Born: May 31, 1931 - New Orleans, Louisiana, USA
Died: November 5, 2010 - Ann Arbor, Michigan, USA

The American soprano/mezzo-soprano, Shirley Verrett, was born into an African-American family of devout Seventh-day Adventists in New Orleans, Louisiana, and was raised in Los Angeles, California. Her father, a choirnaster at the Seventh-day Adventist church in New Orleans, gave her rudimentary instruction in singing. She sang in church and showed early musical abilities, but initially a singing career was frowned upon by her family. When the family moved to Calfornia, she took voice lessons with John Charles Thomas and Lotte Lehman. She attended the Ventura Junior College and Los Angeles State College in California, where she studied with Anna Fitziu and Hall Johnson. In 1955 she won the Marian Anderson Award and a scholarship at the Juilliard School of Music in New York, began her studies there in the fall of 1955, and was a Special Student in the class of Marion Szekely-Freschl. In 1961 she won the Metropolitan Opera National Council Auditions.

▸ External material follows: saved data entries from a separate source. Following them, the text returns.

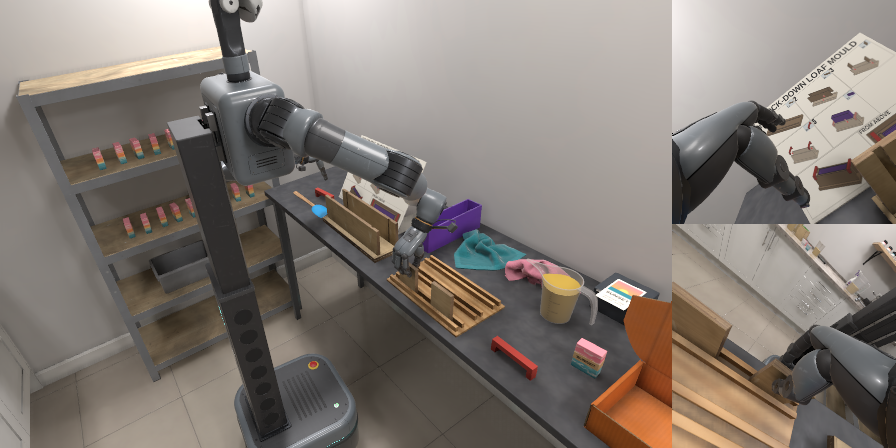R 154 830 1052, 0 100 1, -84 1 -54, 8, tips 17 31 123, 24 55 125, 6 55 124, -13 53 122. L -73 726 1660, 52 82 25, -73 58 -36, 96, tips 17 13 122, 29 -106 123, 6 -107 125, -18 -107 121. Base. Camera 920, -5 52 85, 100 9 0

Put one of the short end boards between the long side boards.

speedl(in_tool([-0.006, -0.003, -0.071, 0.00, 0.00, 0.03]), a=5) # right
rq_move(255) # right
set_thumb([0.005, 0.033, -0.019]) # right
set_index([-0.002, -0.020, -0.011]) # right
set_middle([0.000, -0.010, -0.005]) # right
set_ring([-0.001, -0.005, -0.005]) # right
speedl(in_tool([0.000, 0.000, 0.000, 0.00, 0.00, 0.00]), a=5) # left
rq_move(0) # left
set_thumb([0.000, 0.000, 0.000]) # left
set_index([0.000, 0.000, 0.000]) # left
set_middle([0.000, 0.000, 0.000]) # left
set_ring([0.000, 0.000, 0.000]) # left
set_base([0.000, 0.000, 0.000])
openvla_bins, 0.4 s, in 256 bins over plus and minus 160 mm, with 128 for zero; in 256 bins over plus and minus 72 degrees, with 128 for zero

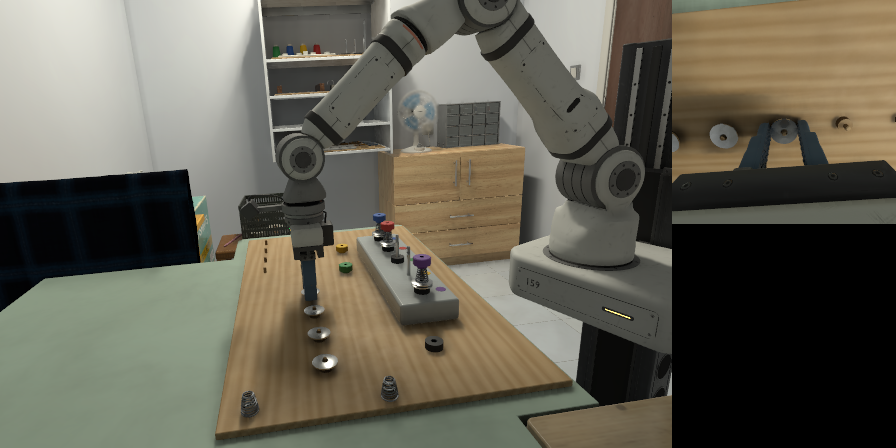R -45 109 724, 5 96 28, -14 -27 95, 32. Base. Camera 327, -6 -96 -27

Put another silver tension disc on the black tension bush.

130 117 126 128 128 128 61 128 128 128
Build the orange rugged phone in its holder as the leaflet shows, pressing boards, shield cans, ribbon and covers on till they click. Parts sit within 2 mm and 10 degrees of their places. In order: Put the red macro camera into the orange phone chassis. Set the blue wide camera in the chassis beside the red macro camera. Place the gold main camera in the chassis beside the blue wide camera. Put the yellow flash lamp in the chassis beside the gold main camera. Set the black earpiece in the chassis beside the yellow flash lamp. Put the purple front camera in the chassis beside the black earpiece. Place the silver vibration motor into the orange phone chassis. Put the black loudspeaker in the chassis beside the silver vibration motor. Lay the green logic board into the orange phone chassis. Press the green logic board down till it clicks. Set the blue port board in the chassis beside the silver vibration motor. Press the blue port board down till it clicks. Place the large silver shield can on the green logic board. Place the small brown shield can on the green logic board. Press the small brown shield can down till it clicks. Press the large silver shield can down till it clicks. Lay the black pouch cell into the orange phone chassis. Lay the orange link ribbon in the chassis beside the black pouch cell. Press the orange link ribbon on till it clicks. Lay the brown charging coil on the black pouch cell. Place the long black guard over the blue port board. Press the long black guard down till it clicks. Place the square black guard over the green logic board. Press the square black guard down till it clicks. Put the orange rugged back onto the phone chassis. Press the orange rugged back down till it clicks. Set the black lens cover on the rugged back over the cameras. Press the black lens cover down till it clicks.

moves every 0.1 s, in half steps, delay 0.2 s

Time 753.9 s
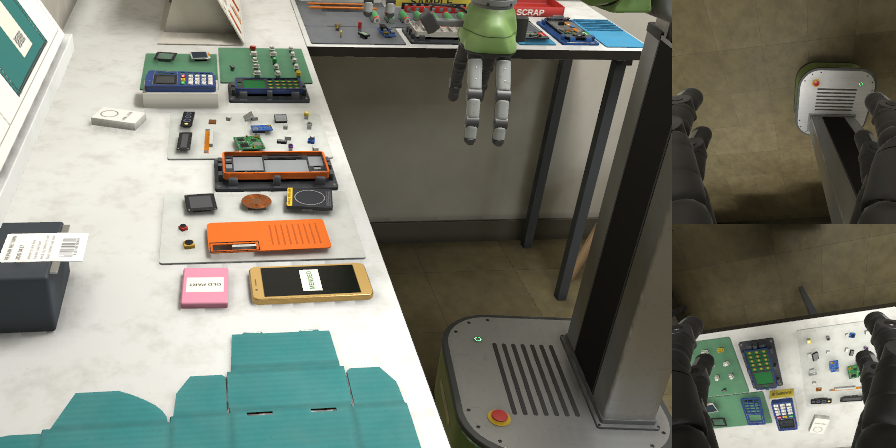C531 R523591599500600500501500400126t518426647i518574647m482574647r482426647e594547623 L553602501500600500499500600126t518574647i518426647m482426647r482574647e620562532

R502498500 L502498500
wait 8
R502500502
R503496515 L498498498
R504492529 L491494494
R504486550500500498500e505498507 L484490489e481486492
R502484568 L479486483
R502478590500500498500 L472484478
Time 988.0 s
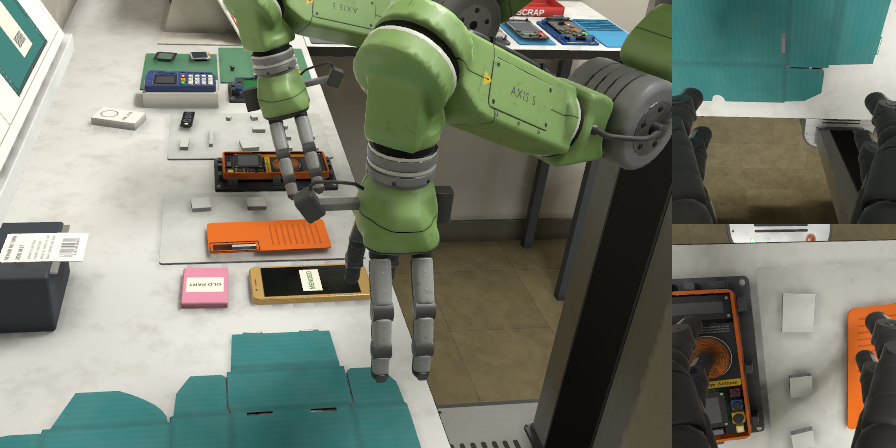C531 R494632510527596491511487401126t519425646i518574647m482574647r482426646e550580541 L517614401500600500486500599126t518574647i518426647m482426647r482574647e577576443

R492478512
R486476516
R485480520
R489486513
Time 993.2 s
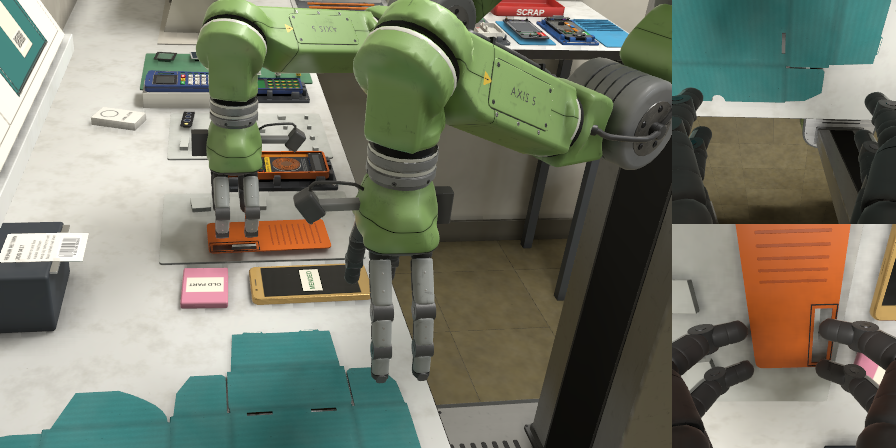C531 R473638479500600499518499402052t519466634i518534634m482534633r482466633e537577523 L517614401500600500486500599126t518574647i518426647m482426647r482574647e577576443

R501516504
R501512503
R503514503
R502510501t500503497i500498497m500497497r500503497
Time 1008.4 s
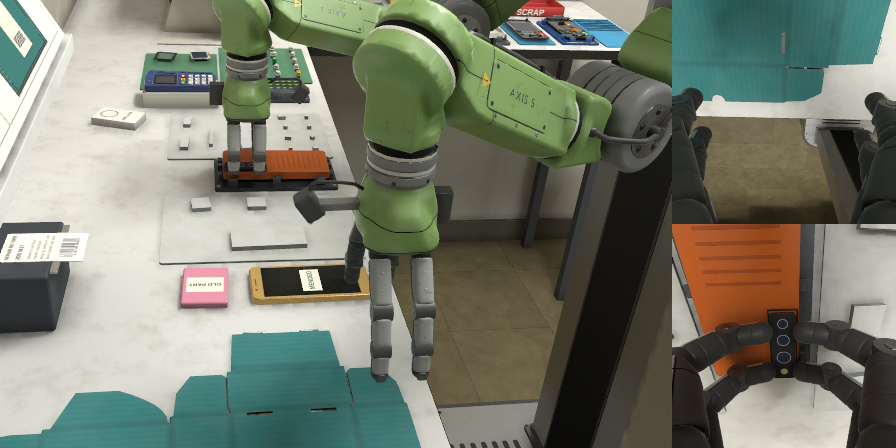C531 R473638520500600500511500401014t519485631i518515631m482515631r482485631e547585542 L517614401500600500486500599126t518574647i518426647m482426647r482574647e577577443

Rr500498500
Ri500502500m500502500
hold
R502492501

While still a student, Shirley Verrett appeared as a soloist in Falla's El amor brujo under Leopold Stokowski, and in 1957 made her operatic debut in Benjamin Britten's The Rape of Lucretia. in Yellow Springs, Ohio. In 1958, she made her New York City Opera debut as Irina in Kurt Weill's Lost in the Stars. In 1959, she made her European debut in Cologne, Germany in Dmitri Nabokov's Rasputins Tod. In 1962, she received critical acclaim for her Carmen in Spoleto, and repeated the role at the Bolshoi Theatre in 1963, and at the NY City Opera in 1964 (opposite Richard Cassilly and Norman Treigle). Verrett first appeared at the Royal Opera House, Covent Garden in 1966 as Ulrica in Un ballo in maschera.

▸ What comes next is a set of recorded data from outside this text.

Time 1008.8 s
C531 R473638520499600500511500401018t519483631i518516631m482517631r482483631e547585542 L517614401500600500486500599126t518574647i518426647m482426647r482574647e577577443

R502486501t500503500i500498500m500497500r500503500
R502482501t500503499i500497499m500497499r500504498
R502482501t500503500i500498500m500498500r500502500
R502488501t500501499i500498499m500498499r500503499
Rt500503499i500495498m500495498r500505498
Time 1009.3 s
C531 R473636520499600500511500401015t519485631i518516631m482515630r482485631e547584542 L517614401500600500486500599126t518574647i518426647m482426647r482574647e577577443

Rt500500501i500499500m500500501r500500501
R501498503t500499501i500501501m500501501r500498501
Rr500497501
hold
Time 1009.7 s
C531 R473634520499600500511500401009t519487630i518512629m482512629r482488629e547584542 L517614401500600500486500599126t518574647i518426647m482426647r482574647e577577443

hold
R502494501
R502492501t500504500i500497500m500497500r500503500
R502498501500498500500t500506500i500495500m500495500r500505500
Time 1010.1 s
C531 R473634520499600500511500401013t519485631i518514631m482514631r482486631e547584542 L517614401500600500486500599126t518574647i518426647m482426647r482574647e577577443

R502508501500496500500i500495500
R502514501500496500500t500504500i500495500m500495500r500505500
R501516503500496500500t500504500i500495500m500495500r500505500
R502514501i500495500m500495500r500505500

Shirley Verrett appeared in the first concert ever televised from Lincoln Center in 1962, and also appeared that year in the first of the Leonard Bernstein Young People's Concerts ever televised from that venue, in what is now Avery Fisher Hall. She made her debut at the Metropolitan Opera in 1968, with Georges Bizet's Carmen, and at La Scala in 1969 in Camille Saint-Saëns' Samson and Dalila. Verrett's mezzo roles included Cassandra and Didon (Berlioz's Les Troyens)-including the Met premiere, when she sang both roles in the same performance, Verdi's Ulrica, Amneris, Eboli, Azucena, C. Saint-Saëns' Dalila, Donizetti's Elisabetta I in Maria Stuarda, Leonora in La favorita, Christoph Willibald Gluck's Orpheus, and Rossini's Neocles (L'assedio di Corinto) and Sinaide in Moïse. Many of these roles were recorded, either professionally or privately.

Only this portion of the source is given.